The fossil of a dinosaur that has been languishing in a museum for decades has been re-examined - and it turns out to be that of a new species.
Brachiosaurus, depicted in Jurassic Park, now has an early relative, providing clues to the evolution of some of the biggest creatures on Earth.
Scientists say the plant-eating dinosaur was longer than a double-decker bus and weighed 15,000kg.
Its remains were found in the 1930s in the Jura region of France.
Since then it has been somewhat over-looked, spending most of that time in storage crates in the National Museum of Natural History in Paris.
Lead researcher Dr Philip Mannion of Imperial College London said the dinosaur would have eaten all kinds of vegetation, such as ferns and conifers, and lived at a time when Europe was a series of islands.
''We don't know what this creature died from, but millions of years later it is providing important evidence to help us understand in more detail the evolution of brachiosaurid sauropods and a much bigger group of dinosaurs that they belonged to, called titanosauriforms,'' he said.
Titanosauriforms were some of the largest creatures ever to have lived on land and were very diverse, surviving right up until the asteroid strike that wiped out most life on Earth.
The new species, given the scientific name, Vouivria damparisensis, lived in the Late Jurassic, some 160 million years ago.
"It's the earliest member of a group that includes Brachiosaurus - one of the most famous dinosaurs we know - one of the prominent animals in Jurassic Park," Dr Mannion told BBC News
"And it gives us a much clearer idea of what's going on in the early evolution of this really important radiation of dinosaurs."
Sauropods
The dinosaur is a sauropod - a sub-group of titanosauriforms, which include well-known groups such as Brachiosaurus, Diplodocus and Brontosaurus.
They had very long necks, long tails, and small heads with thick, pillar-like legs.
The fossil predates the previously oldest-known member of this group by about five million years.
"It starts to give us an idea that these animals were evolving much earlier than the fossil record previously has indicated," Dr Mannion added.
"This pushes back a lot of origin times for a range of sauropod dinosaurs based on our understanding of how these different species related to one another."
The re-classification of Vouivria as an early member of the titanosauriforms will help in mapping their spread across the Earth, from Jurassic times to the extinction of all dinosaurs.

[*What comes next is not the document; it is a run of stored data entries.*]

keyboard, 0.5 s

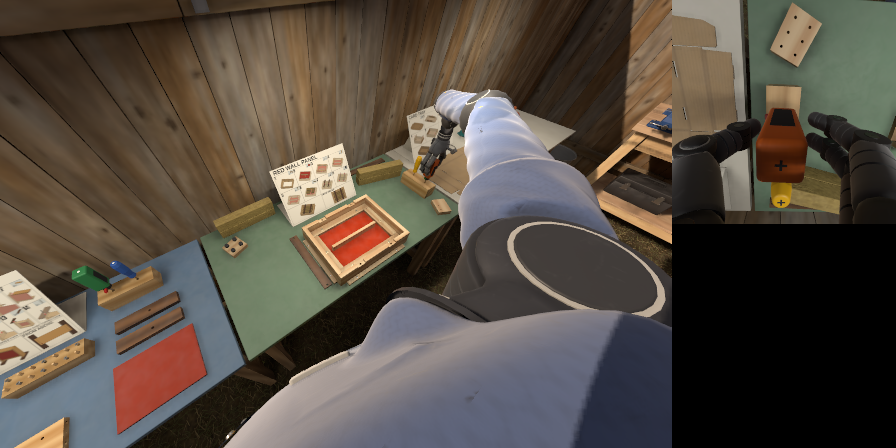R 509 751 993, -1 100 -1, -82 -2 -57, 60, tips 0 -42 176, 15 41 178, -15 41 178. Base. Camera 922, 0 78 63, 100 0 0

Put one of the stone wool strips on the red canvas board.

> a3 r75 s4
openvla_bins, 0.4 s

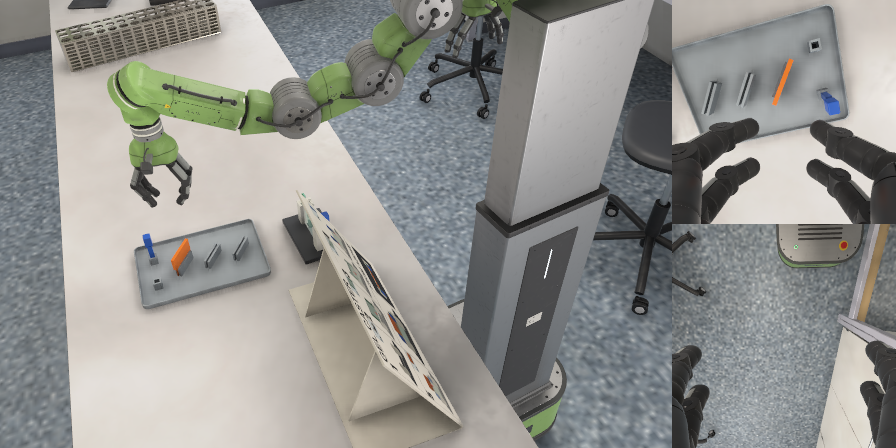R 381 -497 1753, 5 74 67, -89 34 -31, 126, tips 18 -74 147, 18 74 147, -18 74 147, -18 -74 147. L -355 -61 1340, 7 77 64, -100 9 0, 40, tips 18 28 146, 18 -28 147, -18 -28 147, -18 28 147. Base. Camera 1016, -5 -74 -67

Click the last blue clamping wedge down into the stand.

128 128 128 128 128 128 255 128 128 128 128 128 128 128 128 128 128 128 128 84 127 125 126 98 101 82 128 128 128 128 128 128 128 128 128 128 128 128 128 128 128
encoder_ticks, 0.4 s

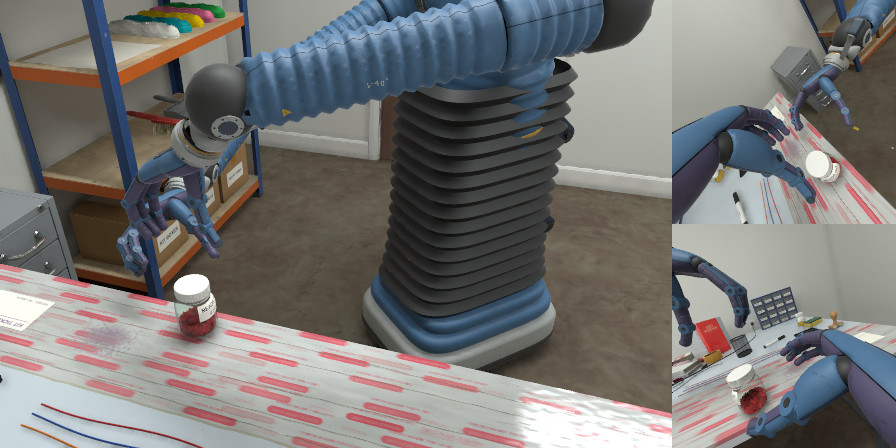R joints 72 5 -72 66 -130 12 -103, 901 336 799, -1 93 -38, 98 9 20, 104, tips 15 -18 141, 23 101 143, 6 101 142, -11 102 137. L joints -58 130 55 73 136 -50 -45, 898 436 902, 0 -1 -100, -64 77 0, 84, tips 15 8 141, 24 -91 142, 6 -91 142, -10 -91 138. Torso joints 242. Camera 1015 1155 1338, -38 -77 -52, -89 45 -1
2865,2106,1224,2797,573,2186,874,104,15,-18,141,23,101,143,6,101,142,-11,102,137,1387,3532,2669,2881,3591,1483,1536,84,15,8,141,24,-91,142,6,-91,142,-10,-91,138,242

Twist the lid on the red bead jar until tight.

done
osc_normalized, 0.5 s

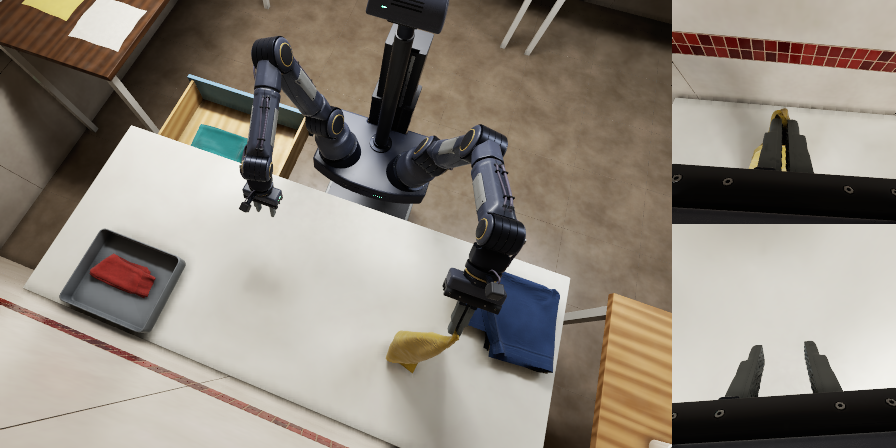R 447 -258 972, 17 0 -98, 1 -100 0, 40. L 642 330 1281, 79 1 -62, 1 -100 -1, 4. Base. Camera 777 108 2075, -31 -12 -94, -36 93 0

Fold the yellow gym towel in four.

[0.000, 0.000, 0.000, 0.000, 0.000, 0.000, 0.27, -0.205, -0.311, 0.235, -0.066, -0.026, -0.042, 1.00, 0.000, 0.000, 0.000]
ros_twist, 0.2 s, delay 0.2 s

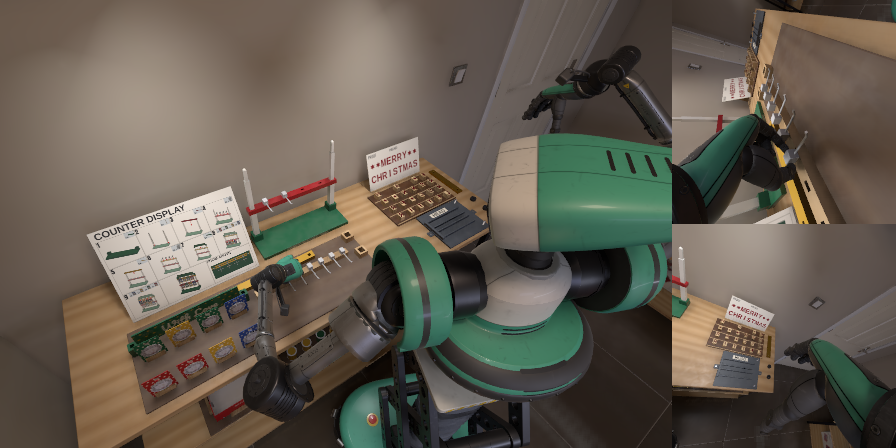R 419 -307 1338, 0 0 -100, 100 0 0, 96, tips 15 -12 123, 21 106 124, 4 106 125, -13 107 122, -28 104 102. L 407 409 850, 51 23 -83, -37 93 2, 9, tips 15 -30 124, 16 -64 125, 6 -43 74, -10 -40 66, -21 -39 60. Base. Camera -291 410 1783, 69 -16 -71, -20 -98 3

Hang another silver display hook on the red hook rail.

It is thought that they were present across Europe, the US and Africa, but became extinct in Europe towards the end of their reign.
The fossil was discovered in the village of Damparis in the Jura region of eastern France in 1934.
It was documented scientifically in the 1940s, but has not been studied in detail since then.
Its scientific name, Vouivria damparisensis, relates to 'La vouivre', a local folklore legend about a winged serpent.
Dr Mannion examined the bones of the creature along with scientists at the National Museum of Natural History in Paris and the CNRS/Université Paris 1 Panthéon-Sorbonne.
The research is published in the journal, PeerJ.